Sa célébration s’explique par l’importance accordée aux rites et aux
superstitions de l’époque dont certaines subsistent encore de nos
jours. La période en question attire particulièrement l’attention
car la saison correspond à l’approche de la rupture des provisions
gardées pour l’hiver. Il convient donc de renouveler ses forces
spirituelles en faisant appel aux rites. À cette époque de l’année,
le rite doit symboliser la richesse. Ainsi, pour que la nouvelle
année entamée soit plus fructifiante et la terre plus fertile, il
convient de se purifier et de nettoyer les lieux. On obéit également
aux lois rituelles tel que le sacrifice d’un animal (Asfel) sur le
seuil de l’année, comme on le fait encore de nos jours sur les
fondations d’une nouvelle bâtisse. Le rituel asfel symbolise
l’expulsion des forces et des esprits maléfiques pour faire place
aux esprits bénéfiques qui vont nous soutenir l’année durant. Si les
moyens le permettent, seront sacrifiés autant de bêtes qu’il y a de
membres de famille. La tradition a retenu le sacrifice d’un coq par
homme, une poule par femme et les deux ensembles pour les femmes
enceintes afin de ne pas oublier le futur bébé. A défaut de viande,
chaque membre de famille sera représenté par un oeuf surmontant une
couronne de pâtes. Le dîner ce jour là sera servi tard e t se doit
d’être copieux, ce qui aux yeux des Imazighens augurera une année
abondante. La viande de l’animal sacrifié y sera servie conformément
au rite. Certains ne pouvant se permettre un tel sacrifice, servent
de la viande sèche, comme acedluh, gardée pour de pareilles
occasions : un Yennayer sans la viande fût-elle sèche n’en était pas
un ! Lors du dîner, une cérémonie est prononcée afin de préserver
les absents et de faire que l’année soit bonne. Les absents ne
seront pas les oubliés du repas : des cuillers disposées par la mère
symbolisent leur présence et une proportion symbolique leur sera
laissée dans le plat collectif, sensé rassembler toutes les forces
de la famille. Après le repas il convient de vérifier si tout le
monde a mangé à sa fin. C’est la maîtresse des lieux internes (la
grand-mère ou la mère) qui pose la question aux enfants pour savoir
s’ils ont mangé à leur faim : la réponse est necca nerwa (oui nous
avons mangé et sommes rassasiés). La maîtresse des lieux n’oublie
pas non plus les proches ou les voisins, lesquelles lui rendent
également des aliments différents : il n’est pas de coutume de
laisser balader des ustensiles vides le jour de laawachar (jour
béni). La fête garde de sa saveur pendant les quelques jours qui
suivent l’événement. Les nouveaux ustensiles rangés après la
dernière célébration vont redescendre de tareffit (étagère), on
prépare lesfenj (des beignets), tighrifin (crêpes), et tous autres
plats et gâteaux rappelant une saveur rare fût-elle importée. Seront
également au rendez-vous les fruits secs amassés ou achetés le reste
de l’année, figues sèches, amandes, noisettes, dattes, etc.

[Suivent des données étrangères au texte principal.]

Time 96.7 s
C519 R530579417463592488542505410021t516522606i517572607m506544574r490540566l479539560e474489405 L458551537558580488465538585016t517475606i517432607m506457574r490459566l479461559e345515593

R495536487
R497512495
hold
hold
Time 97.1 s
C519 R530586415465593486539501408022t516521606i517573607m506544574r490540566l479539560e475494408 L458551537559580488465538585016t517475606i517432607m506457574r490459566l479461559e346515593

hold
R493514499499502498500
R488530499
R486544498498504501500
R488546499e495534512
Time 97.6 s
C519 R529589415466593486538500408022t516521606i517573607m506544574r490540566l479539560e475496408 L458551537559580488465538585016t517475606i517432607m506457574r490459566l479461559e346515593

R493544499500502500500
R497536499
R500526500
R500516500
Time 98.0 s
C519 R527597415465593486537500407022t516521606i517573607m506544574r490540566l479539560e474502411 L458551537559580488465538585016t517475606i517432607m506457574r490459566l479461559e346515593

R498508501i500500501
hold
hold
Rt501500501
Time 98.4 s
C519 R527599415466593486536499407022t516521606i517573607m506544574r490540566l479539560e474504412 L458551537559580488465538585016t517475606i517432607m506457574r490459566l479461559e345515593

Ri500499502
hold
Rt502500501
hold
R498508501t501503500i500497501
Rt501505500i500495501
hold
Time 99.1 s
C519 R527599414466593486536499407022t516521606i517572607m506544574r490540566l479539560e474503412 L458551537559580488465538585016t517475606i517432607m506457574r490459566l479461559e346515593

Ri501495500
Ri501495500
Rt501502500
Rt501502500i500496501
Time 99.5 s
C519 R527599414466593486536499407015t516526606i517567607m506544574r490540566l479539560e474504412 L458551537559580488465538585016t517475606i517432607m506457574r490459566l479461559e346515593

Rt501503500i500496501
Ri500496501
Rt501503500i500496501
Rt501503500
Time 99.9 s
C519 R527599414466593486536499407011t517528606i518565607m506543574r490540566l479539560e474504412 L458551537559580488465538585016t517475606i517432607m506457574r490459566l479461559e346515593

Un autre rite est pratiqué : le carnaval. Les enfants se masquent à
l’aide d’une courge évidée, percée de trous pour les yeux et la
bouche ; on colle des fèves qui seront des dents et des poils de
chèvre pour la barbe et les moustaches. Ils vont par petits groupes
à travers les ruelles et font des collectes.